Did the chicken and onions in that, cooked it and added in some spinach, then served over rice with scallions and some soft scrambled eggs mixed in. Definitely sloppa but it was tasty.

>> No.18239669
File: 76 KB, 678x680, 1651298707465.jpg [View same] [iqdb] [saucenao] [google]
18239669

>be me, 16
>bagger at trader joe's
>with one of my managers at a register
>asian family of four walks through
>they buy like two bags of gochujang stir fry
>after he scans them he leans into me and loudly says "GUCCI GANG GUCCI GANG GUCCI GANG GUCCI GANG GUCCI GANG GUCCI GANG GUCCI GANG"

>> No.18240237

>>18239076
https://www.youtube.com/watch?v=A_K27-kKFuo

>> No.18240281

>>18239076
koreans use this stuff to marinade meat for their korean BBQ.
its pretty good. gotta be the hot one though, the mild one isnt as ggood.

>> No.18240473

>>18239416
It's good, but it stands out very clearly and easily overpowers, it's like every dish you add it to makes squinty eyes and go "LMAO I'M KOREAN NOW" at you, and they all taste the same.
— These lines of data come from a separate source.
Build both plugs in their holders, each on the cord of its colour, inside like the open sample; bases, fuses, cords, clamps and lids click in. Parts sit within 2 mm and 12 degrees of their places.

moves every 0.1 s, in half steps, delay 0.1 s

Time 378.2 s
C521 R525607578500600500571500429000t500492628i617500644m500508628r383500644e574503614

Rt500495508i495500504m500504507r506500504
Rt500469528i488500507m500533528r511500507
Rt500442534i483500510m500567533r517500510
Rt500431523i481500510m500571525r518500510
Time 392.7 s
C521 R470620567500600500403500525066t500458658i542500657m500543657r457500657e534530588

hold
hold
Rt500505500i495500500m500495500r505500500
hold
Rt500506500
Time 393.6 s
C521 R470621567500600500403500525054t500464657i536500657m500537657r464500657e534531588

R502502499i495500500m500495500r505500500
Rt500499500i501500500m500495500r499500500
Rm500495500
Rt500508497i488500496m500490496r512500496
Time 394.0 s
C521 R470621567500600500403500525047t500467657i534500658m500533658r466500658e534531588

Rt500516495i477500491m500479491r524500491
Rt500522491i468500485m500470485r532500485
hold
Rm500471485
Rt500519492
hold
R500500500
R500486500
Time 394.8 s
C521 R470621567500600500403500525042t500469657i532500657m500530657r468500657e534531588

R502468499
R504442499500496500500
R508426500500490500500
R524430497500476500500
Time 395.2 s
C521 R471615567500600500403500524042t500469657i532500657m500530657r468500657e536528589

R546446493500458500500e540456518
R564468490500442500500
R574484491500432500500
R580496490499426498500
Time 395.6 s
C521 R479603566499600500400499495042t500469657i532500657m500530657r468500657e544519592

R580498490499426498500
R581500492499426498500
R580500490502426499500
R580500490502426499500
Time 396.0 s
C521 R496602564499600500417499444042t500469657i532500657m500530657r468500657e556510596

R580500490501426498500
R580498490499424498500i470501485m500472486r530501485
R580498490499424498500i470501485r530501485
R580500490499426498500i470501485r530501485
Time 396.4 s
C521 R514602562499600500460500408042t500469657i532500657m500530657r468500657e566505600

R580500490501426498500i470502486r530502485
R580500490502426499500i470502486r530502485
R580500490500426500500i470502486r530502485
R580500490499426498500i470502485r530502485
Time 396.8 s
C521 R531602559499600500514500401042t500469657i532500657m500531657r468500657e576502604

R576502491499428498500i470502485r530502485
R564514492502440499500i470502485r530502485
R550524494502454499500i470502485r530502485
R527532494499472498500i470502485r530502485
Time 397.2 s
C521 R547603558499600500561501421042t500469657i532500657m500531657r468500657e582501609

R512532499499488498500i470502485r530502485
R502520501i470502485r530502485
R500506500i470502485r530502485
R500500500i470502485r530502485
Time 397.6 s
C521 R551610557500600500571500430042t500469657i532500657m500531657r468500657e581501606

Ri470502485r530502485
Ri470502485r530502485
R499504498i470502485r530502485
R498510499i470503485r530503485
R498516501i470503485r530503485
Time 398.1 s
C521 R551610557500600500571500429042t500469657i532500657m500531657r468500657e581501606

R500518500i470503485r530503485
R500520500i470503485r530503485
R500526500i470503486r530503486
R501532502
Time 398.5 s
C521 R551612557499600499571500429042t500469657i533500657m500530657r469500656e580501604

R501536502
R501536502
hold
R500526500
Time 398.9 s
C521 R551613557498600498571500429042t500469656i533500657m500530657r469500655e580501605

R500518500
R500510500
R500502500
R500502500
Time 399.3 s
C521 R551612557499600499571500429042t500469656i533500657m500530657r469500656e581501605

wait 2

That said it's very enjoyable once in a while, but fully expect to be like the anon with dried out tub if you buy half a fucking kilo of it.

>> No.18240877

>>18240473
Yeah I wouldn't buy that much I have like a 10oz tube

>> No.18240929

>>18239131
>>18239416
I'm not even the slop guy but if you put east Asian food products in your body you're retarded

>> No.18240963

>>18240929
why

>> No.18241300

>>18239100
>gutter oil
That's China, not South Korea. This product is South Korean.

>> No.18241372

>>18240929
too late

>> No.18241375
File: 2.15 MB, 6000x4000, DSC06921.jpg [View same] [iqdb] [saucenao] [google]
18241375

Used to have the same problem wasting the tub but now I've ascended to the bigger sized tubs. Use a lot of it for bibim guksu sauce and tteokbokki.

>> No.18241426

>>18239669
>>after he scans them he leans into me and loudly says "GUCCI GANG GUCCI GANG GUCCI GANG GUCCI GANG GUCCI GANG GUCCI GANG GUCCI GANG"
that's what's happening in my mind when buy a new package. All the way till the shop and back from it. And also everytime i use it. GUCCIGANG GUCCIGANG GUCCIGANG GUCCIGANG GUCCIGANG GUCCIGANG GUCCIGANG

>> No.18241435

Dry tofu slices with a towel, smear in some guccigang and into the hot pan we put the tofu slices. and fry them good on both sides

>> No.18241595
File: 1.08 MB, 320x240, thumbsup.gif [View same] [iqdb] [saucenao] [google]
18241595

>>18239669
>>18241426
holy shit, I thought I was the only one

>> No.18241692

i like to use it for fried rice along with kimchi or sometimes combined with miso for a ramen broth. i use it also when a recipe calls for chili bean paste because i dont want a fridge full of asian grocery store jars i use maybe once every few weeks

>> No.18241855

>>18239416
It's fermented chilli paste. A spoon of it is a really easy upgrade to shin ramyun

>> No.18241932

>>18241692
yiiikes

>> No.18242026

>>18241932
He's not wrong. I like different cuisines, but if I hung on to every condiment, seasoning, or ingredient I needed for every type of food that I've made, I'd need a fucking walk-in. In an unrelated matter, I'm going to build a walk-in next spring.

>> No.18242051

>>18240929
what about west asia

>> No.18242063

>>18242051
you mean the middle and near east

>> No.18242167
File: 89 KB, 661x623, 1644608342119.png [View same] [iqdb] [saucenao] [google]
18242167

>>18239076
I want to like this stuff so much. I eat it raw on rice, add it as an ingredient to fried rice, etc. The only use I can find for it is Kimchi. The zipperheads hot paste is too fucking sweet. Have you been to Korea? They put raw cane sugar in everything. I fucking hate Korean food.